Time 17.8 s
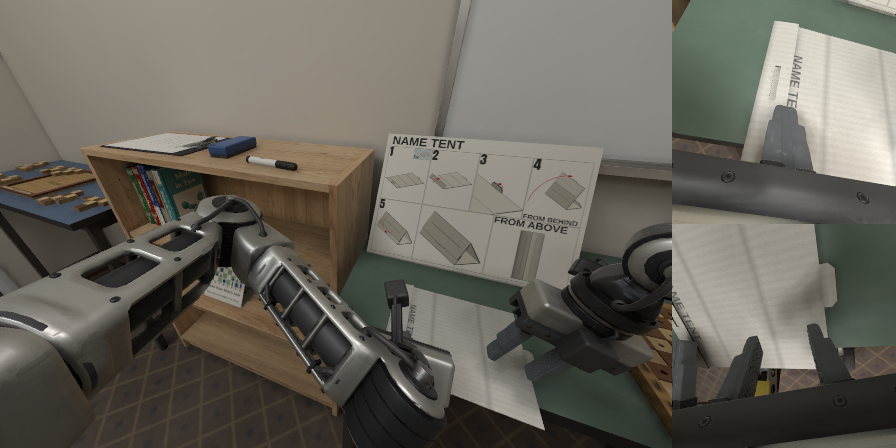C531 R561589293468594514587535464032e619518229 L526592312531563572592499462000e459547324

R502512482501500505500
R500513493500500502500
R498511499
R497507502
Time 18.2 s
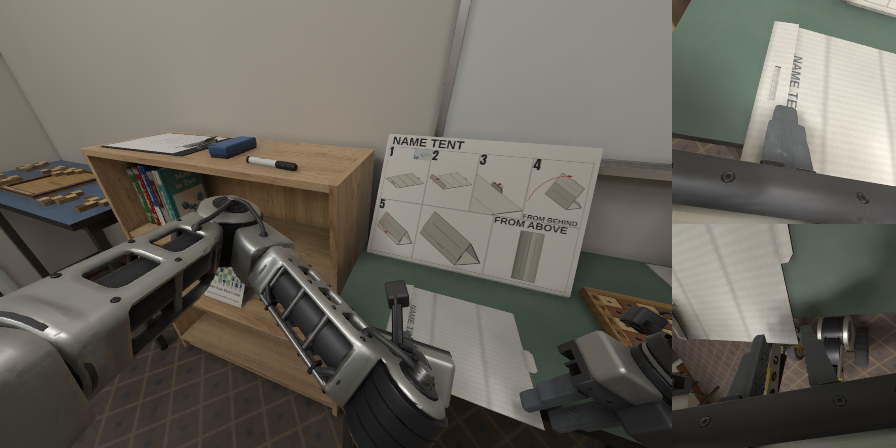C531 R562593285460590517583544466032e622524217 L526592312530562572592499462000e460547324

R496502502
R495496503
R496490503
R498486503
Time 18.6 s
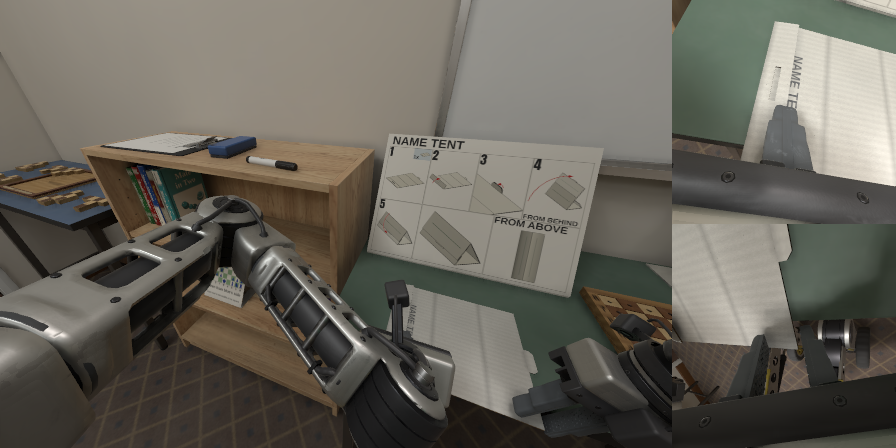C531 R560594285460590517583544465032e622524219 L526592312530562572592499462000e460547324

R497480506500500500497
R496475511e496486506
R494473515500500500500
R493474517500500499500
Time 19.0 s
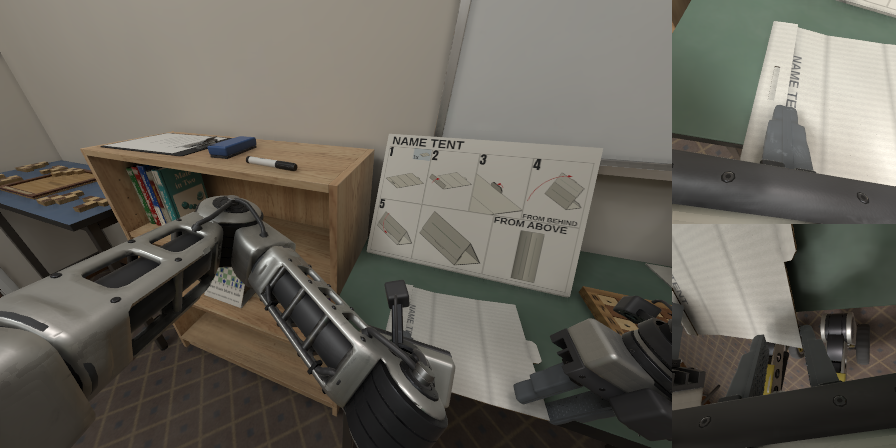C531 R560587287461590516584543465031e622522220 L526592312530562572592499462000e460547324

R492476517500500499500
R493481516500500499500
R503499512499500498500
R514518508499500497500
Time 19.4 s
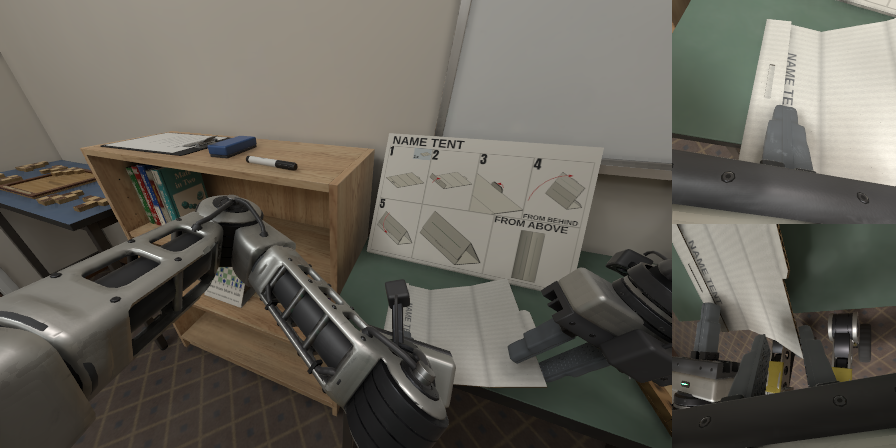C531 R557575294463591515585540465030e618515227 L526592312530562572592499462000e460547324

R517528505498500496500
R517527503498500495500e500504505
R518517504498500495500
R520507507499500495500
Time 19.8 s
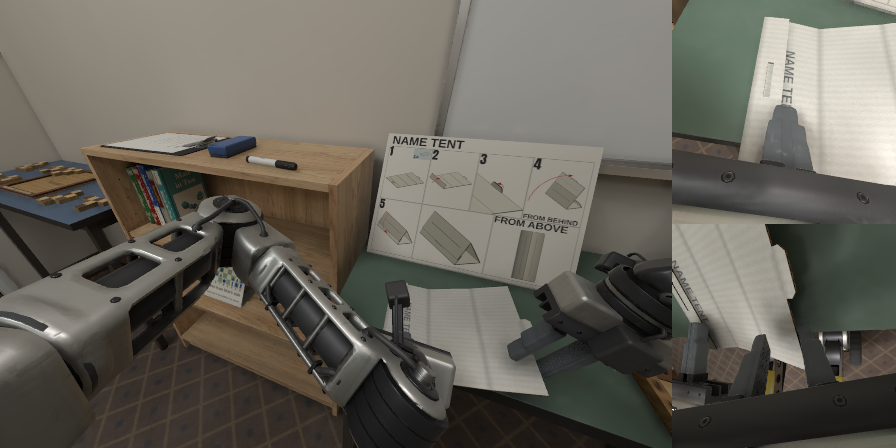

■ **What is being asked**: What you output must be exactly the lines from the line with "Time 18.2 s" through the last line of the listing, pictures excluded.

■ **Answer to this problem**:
Time 18.2 s
C531 R562593285460590517583544466032e622524217 L526592312530562572592499462000e460547324

R496502502
R495496503
R496490503
R498486503
Time 18.6 s
C531 R560594285460590517583544465032e622524219 L526592312530562572592499462000e460547324

R497480506500500500497
R496475511e496486506
R494473515500500500500
R493474517500500499500
Time 19.0 s
C531 R560587287461590516584543465031e622522220 L526592312530562572592499462000e460547324

R492476517500500499500
R493481516500500499500
R503499512499500498500
R514518508499500497500
Time 19.4 s
C531 R557575294463591515585540465030e618515227 L526592312530562572592499462000e460547324

R517528505498500496500
R517527503498500495500e500504505
R518517504498500495500
R520507507499500495500
Time 19.8 s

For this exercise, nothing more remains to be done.